2004-07-08 Thread Sal Torres/SBC Inc.
*** Reply to note of Thu, 08 Jul 2004 15:01:24 -0500 (EST/CDT)
*** by [EMAIL PROTECTED]

The latest issue of The Journal of Research and Dev. has an article on
SCSI IPL (real and VM):
   http://www.research.ibm.com/journal/rd/483/banzhaf.pdf

It would be nice if you could use SET LOADDEV on regular IPL disks.

Richard Troth [EMAIL PROTECTED] writes:
We're running into an unnecessary ugliness in zSeries
with respect to booting and configuration.   We need the PARM parm.

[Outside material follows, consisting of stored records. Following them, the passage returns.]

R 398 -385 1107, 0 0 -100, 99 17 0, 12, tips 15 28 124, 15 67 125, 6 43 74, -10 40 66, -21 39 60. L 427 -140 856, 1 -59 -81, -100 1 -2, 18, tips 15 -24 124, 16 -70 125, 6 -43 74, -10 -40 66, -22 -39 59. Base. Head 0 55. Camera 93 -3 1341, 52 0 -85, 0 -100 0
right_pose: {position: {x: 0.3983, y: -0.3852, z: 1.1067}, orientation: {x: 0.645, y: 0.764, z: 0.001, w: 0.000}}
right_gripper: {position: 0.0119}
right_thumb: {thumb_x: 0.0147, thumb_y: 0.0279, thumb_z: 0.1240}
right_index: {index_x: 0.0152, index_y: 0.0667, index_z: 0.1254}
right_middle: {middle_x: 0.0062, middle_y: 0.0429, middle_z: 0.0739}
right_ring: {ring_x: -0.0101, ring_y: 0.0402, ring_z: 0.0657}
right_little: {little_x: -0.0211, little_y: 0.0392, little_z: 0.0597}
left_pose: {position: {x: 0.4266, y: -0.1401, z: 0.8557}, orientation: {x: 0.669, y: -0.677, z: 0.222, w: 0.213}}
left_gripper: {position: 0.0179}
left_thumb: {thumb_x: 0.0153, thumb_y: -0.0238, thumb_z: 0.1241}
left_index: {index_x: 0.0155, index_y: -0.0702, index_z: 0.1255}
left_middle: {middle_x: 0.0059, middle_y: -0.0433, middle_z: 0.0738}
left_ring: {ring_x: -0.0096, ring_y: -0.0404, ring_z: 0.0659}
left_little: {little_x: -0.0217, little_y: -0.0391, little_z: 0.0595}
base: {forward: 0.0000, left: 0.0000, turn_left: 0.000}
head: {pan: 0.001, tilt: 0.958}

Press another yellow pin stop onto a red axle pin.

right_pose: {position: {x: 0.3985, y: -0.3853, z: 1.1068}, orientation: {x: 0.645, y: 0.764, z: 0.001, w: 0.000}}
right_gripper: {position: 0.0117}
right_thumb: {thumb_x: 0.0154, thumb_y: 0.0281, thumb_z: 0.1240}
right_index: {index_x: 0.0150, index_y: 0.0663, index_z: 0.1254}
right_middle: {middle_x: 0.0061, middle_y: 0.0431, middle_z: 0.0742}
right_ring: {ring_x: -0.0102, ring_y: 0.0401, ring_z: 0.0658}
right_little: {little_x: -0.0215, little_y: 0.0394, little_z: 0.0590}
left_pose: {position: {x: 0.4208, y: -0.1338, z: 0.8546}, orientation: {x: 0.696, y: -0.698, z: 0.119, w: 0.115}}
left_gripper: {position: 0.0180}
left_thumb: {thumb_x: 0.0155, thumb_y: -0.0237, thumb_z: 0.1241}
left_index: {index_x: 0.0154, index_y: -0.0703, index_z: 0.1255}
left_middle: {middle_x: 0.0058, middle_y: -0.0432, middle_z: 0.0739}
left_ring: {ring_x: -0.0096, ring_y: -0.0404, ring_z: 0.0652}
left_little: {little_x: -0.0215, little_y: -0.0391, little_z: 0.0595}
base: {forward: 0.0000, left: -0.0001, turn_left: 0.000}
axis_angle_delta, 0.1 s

There's a concept of a boot command-line.   This is good.
Often,  the boot command-line can be overridden at boot time.
This is VERY good.   But support for override is slipping away from
zSeries Linux.

On Thu, 2004-07-08 at 10:37, Arty Ecock wrote:
  Something in
  initrd wants that disk R/W.  Adam suggested changing the parmline to
  something like DASD=150(ro), ... but once that is done, you lose the
  ability to update the basevol root disk (or a copy of it).

On Thu, 8 Jul 2004, Adam Thornton wrote:
 Use multiple parmlines.  There's the older Lucius Leland PARM LINE
 stuff, which I really like, which lets you do it very flexibly from CMS,
 and there's also actual official multiboot support in newer s390-tools.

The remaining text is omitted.